Referendum. Dimissioni. Un nuovo premier. È successo ieri in Russia dopo un discorso alla nazione di Vladimir Putin, che tutti si aspettavano uguale a quello dell’anno scorso in una giornata che a Mosca nessuno aveva previsto. Più potere al Parlamento. Putin ha proposto ieri un referendum per le riforme costituzionali – l’ultimo risale al 1993 – che permetteranno alla Camera di designare il primo ministro e ai deputati della Duma di confermare la candidatura del premier, che poi porrà al vaglio del Parlamento i nomi del suo governo.
Chi pensava che Putin modificasse la legge dello Stato eliminando il limite dei due mandati consecutivi per poter essere eletto per un terzo quando avrà 71 anni nel 2024, si sbagliava. Il referendum per il momento “non è questione all’ordine del giorno”: con una frase che ama usare spesso alle conferenze stampa non ha concesso altri dettagli il fedele e baffuto portavoce del presidente, Dimitry Peskov, che però ribadisce quanto il presidente “ritenga necessario che il popolo venga consultato”. Potrà diventare presidente della Federazione chi “ha vissuto almeno 25 anni in Russia e non ha altre cittadinanze”.
Tre ore dopo il discorso di Putin, Medvedev decide di annunciare le sue dimissioni insieme a quelle del suo governo in diretta tv. “Quando queste modifiche costituzionali verranno adottate, ci sarà più bilanciamento dei poteri, dobbiamo dare l’opportunità al presidente di prendere le decisioni necessarie, il governo della Federazione ha fatto la mossa giusta a dimettersi”, ha motivato Medvedev alle telecamere sbalordite.
Il vecchio delfino, a volte imprevedibile ma sempre fidato, un’ombra politica mai scura ma sempre trasparente, mai minaccioso per il potere del capo, se ne va silenzioso.
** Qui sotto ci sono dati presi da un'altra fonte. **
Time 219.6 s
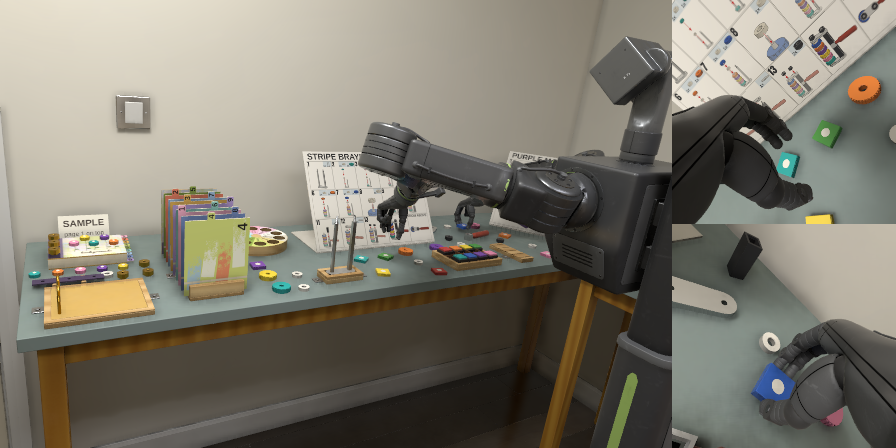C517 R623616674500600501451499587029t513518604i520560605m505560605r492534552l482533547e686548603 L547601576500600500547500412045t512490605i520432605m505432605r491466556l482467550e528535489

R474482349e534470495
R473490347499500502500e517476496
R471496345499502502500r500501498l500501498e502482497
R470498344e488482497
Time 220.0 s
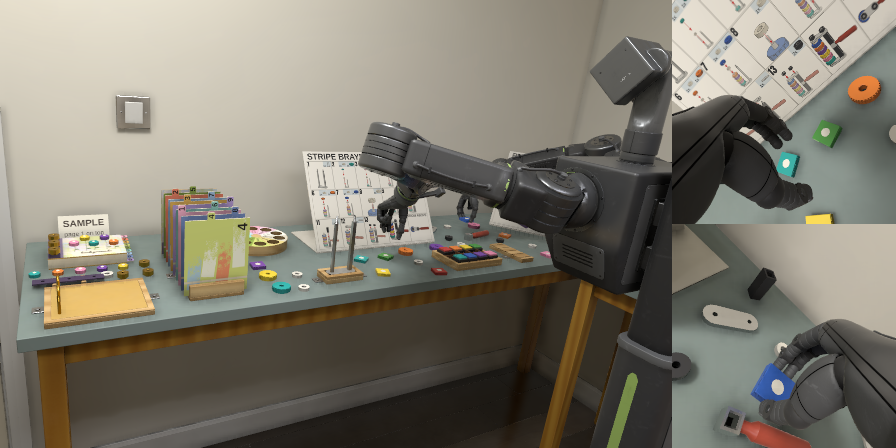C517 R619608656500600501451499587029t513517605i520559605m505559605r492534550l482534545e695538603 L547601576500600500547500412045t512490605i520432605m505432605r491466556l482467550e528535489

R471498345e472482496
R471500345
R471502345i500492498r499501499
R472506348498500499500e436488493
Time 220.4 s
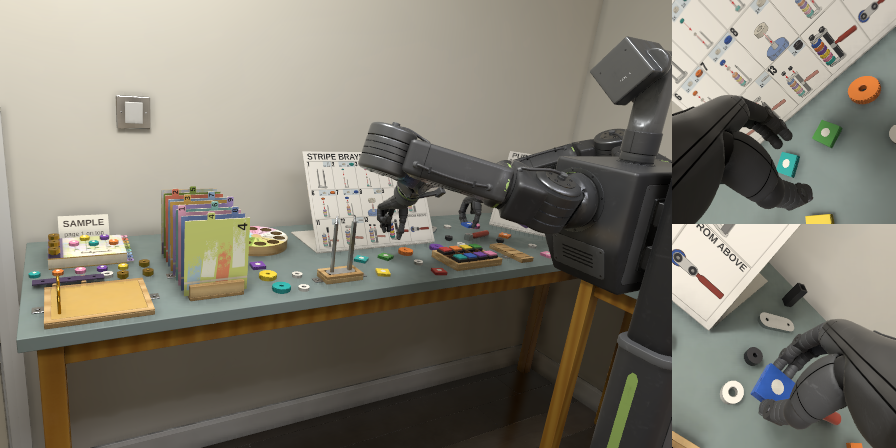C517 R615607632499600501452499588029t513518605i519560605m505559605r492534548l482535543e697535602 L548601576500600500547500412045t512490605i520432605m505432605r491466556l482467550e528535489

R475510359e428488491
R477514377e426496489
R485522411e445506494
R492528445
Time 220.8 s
Il suo futuro sembra avere la sagoma della carica da vice capo del Consiglio di Sicurezza che Putin ha pensato di assegnargli. “Ne ushel, a ego ushli”: Medvedev non è andato via, l’hanno mandato via, replicano sulle chat i redattori di Mosca agli interrogativi di colleghi stranieri, chiosando che la mossa di Putin non è abbandono del potere, ma solo transizione in vista di una nuova metamorfosi e nuove cariche che creerà per sé ad hoc.
“Complimenti per i risultati raggiunti finora, non tutto è stato fatto, ma niente riesce sempre completamente”. Quando si alzano dal tavolo marrone dove tutti i ministri uscenti hanno la testa bassa e nessun sorriso, le due maggiori cariche della Federazione, con alle spalle quattro tricolori russi, si stringono velocemente la mano in giacca e cravatta. Putin ne ha una rossa, Medvedev una nera. Si guardano negli occhi solo per un attimo prima di allontanarsi in direzioni diverse. Sono questi “gli ultimi minuti del governo Medvedev” titola Vedomosti, che come tutti gli altri quotidiani moscoviti è stato colto di sorpresa dalla svolta, ma è un titolo che viene oscurato subito da un altro poche ore dopo. Mentre si azzardano ipotesi sul nuovo premierato – qualcuno era certo della nomina di Sergey Sobjanin, sindaco di Mosca, o Maksim Oreskin, ministro dell’Economia –, la proposta di Putin è ricaduta sul direttore del polveroso settore tributario federale, Michail Mishustin. Occhialuto e calvo, Mishustin, proprio come Medvedev nel 2008, è un volto sconosciuto. Assolutamente sconosciuto era anche il premier nominato da Eltsin nel 1999 che l’anno successivo divenne presidente: Vladimir Putin.